Adamant: Hardest metal
Thursday, January 30, 2003

Nice, unusual barge ride

www.tuscaloosanews.com South American travel diary By Sylvere and Martha Coussement January 30, 2003

ON THE AMAZON RIVER, Brazil | There is nothing like traveling first class. When first conceived, I had described to my wife a genteel drive around South America, staying in, if not good hotels, at least reasonable accommodations. Our optimism was dashed by the first week into our travels.

Manaus, Brazil, is the third-largest city in this country with one and half million people living on the mighty Amazon River. In spite of being 1,000 miles from the Atlantic coast, it is an international port with an industrial complex that prides itself on having a low-tax structure for business customers.

The links to the world for Manaus are principally through the river. Minor routes are northbound to Venezuela, and a road to the west, which is sometimes unpassable. It is steamy, bustling, and seedy, but it/sretains vestiges of its glory days 100 years ago when rubber trees were important and affluence was abundant.

We felt certain there would be a choice of boats to take us and our car, a 1992 Buick Century, to Belem, on the mouth of this great river highway.

Yes, we were told, a barge capable of handling our car leaves three days a week for Belem. Barge!? Yes, all other boat traffic handles people only, the “buses" of the river. We were assured that there were “restaurant" and bath facilities.

“Oh, fine, what types of cabins are available?" we inquired.
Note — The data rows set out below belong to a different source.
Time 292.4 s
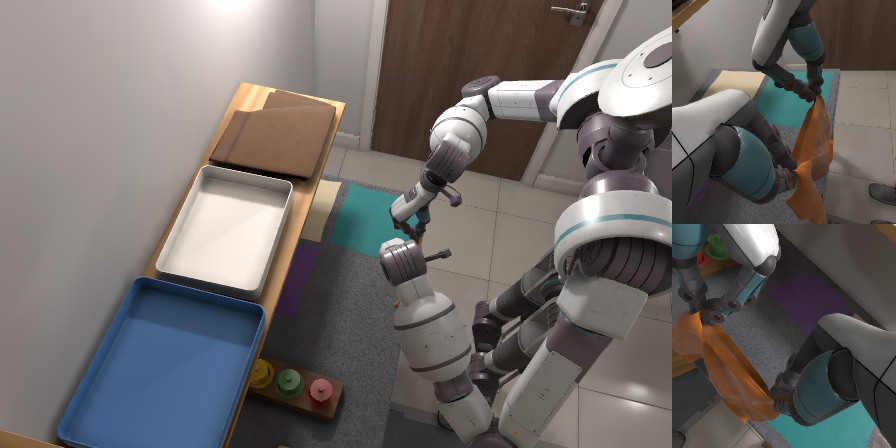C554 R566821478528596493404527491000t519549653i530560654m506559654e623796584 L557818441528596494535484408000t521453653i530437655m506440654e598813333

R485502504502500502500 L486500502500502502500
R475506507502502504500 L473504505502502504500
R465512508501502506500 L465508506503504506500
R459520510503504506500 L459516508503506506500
The answer led us to believe that we were really having a problem with our Portuguese. Our cabin was to be our car, since the barge is just for handling commercial traffic.

We loaded up at 9 p.m. for a midnight departure along with 32 trailers, two full eighteen-wheeler rigs, an assortment of smaller trucks, and two cars, all on a 200-foot floating piece of steel. The lighting for all this? Moonlight and flashlights.

We were not very happy campers on board, nor did the animals show particular enthusiasm, since this was to be a four-day trip. Sleeping accommodations were a la hammock ó if you had one ó while the rest of the facilities included the tug “one holer" with a pipe on the ceiling for shower, the whole thing a la unisex.

The “restaurant" facility was the galley of the tug which served three meals per day, kitchen buffet style, and sit-anywhere-you-want-on-deck dining room (be careful of the grease). Ah, yes, just the cruise we had envisioned.

After the fact, we felt the experience was much more delightful than advertised. The Amazon is immense and wild and teems with wildlife on its banks and tributaries. The indigenous people are small and dark-skinned, and were curious about these tall, white folks with a foreign car (Buicks are not imported into Brazil).

They intercepted the barge in their small dugout canoes, lashed it to the tug, and jumped aboard to visit or sell fruits or vegetables. They rode down river for a while and then hitched a ride up river on westbound boats. The ease, agility, and fearlessness with which these people scampered on and off moving vessels from small dugout canoes were fascinating. The dangers were real. If the piranha did not get them, the crocodiles on the banks could.

After sleeping on the hood or with feet hanging out of the car window the first night, we found two spare hammocks, which we strung under the nearest trailer, an effort aided by friendly Brazilian truck drivers. Much conversation was made using dictionaries, hand signals, and Portugese-English. We all commiserated over the daily diet of rice, beans, and meat for breakfast, lunch, and dinner.

Communication and living conditions were not the only challenges as moving around required constant vigilance. There were no lifelines on the barge, and scampering between the barge and the tug was necessary several times per day. Fall overboard? There would be little opportunity for survival.

If not sucked in below the vessel, if the fish or crocs missed you, and if you could swim a mile or more to shore, then all that was necessary was to deal with the jungle. The distances on this river are great, and river travel could be characterized as dull, possibly punctuated by moments of panic and discomfort. In spite of the wonderful experience with the people and scenery, I think we will try to avoid further barge travel if possible.